In a stunning opinion, the Sixth Circuit just concluded in Ohio State Conference of the National Association for the Advancement of Colored People v. Husted (PDF) that the State has held illegal elections from 1803 until 2005 that unconstitutionally burdened the right of Ohioans to vote. So let’s set aside the snark for a moment. What did the court say? In 2005, the Republican-controlled Ohio legislature enacted a series of election changes in House Bill 234. It developed no-fault early voting and allowed for early in-person voting at least 35 days before the election. Because voters must register at least 30 days before an election, there was a five-day period in which a voter could register to vote and vote on the same day. In 2014, the Republican-controlled Ohio legislature enacted additional changes via Senate Bill 238, including moving the first day of early voting to the day after the close of voter registration–essentially, 28 days of early-voting. (Additionally, the governor had instituted standardized early in-person voting hours across counties, the focus of additional litigation.) So prior to 2005, Ohio had zero days of early in-person voting; until 2014, it was 35 days; and the legislature amended that to 28 days. That, the Sixth Circuit says, is unconstitutional.
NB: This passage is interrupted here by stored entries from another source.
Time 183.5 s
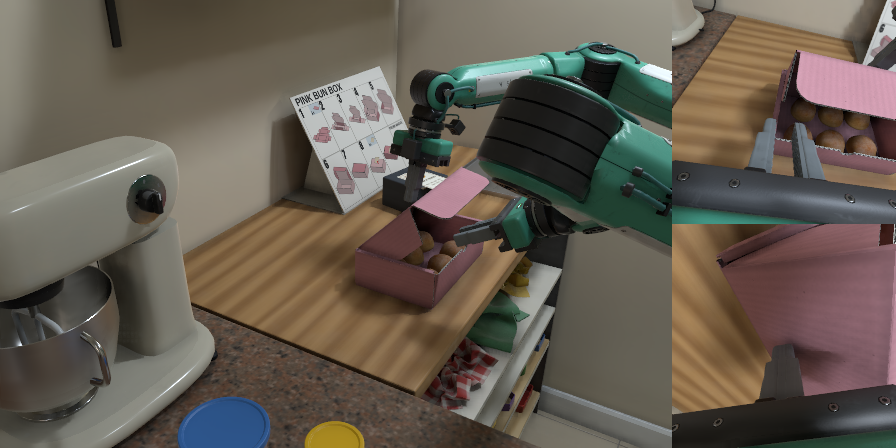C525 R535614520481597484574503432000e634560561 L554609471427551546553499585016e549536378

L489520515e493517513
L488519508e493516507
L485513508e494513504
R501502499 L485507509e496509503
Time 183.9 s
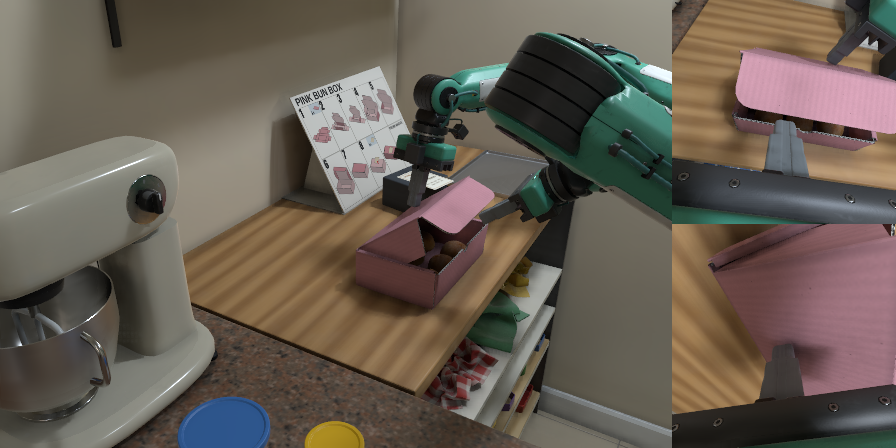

It concludes that this cutback “significantly burdened” African American, lower-income, and homeless voters, so the law was subject to heightened scrutiny.
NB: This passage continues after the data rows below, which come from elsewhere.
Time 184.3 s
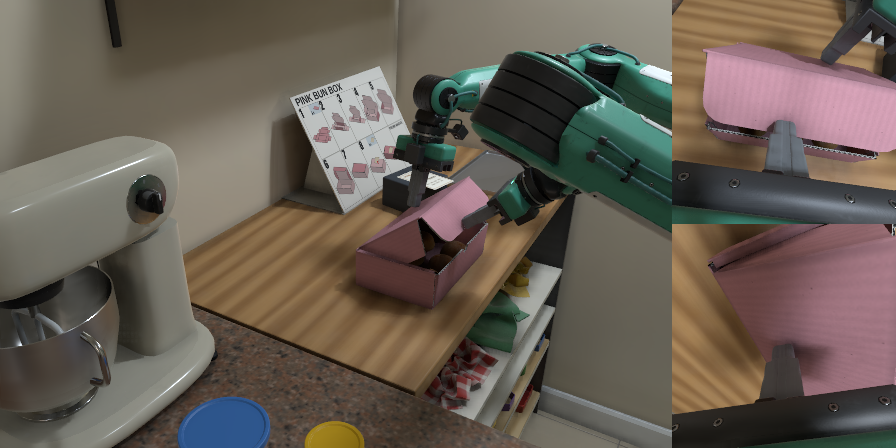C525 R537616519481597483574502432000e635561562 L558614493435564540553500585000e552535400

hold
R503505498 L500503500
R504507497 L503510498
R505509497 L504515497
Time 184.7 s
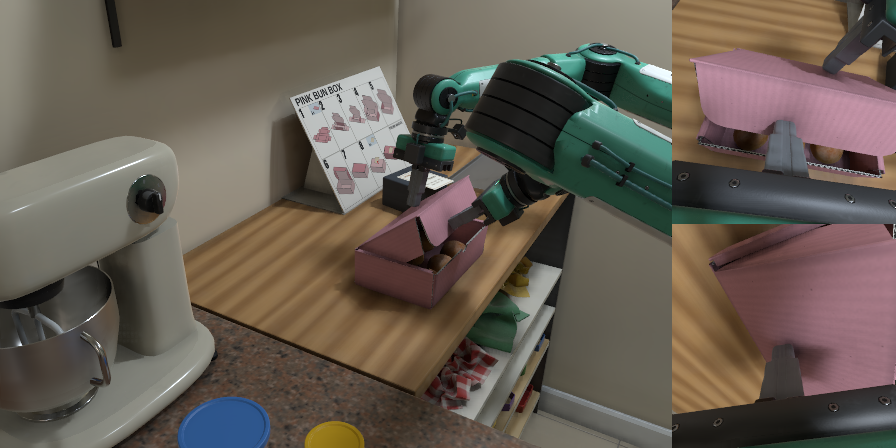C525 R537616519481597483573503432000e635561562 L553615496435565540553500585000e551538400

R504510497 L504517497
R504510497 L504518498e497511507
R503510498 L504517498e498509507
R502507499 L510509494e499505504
On what basis? The court notes that African Americas, lower-income individuals, and the homeless are distrustful of voting by mail; the complexities of voting by mail complicate efforts from these affected groups; and that lower-income voters’ reliance on public transportation and wage-based jobs would create difficulties in voting in the 28-day period instead of the 35-day period.
So, it logically follows, that must mean that Ohio’s decision to have zero early voting days from 1803 until 2005 was also unconstitutional. Those reasons, after all, certainly have applied for centuries to the same groups (with perhaps concessions to the nature of “public transportation” in the early nineteenth century).
Strictly speaking, I suppose, the Equal Protection Clause wasn’t enacted until 1868, and the Supreme Court’s opinion in William v. Rhodes subjecting election laws to some kind of Equal Protection analysis didn’t come down until 1968.
But the court also notes that these groups “disproportionately have used in past elections the EIP voting times that . . . SB 238 eliminated, and that the number of individuals who have previously voted during these periods was not insignificant.”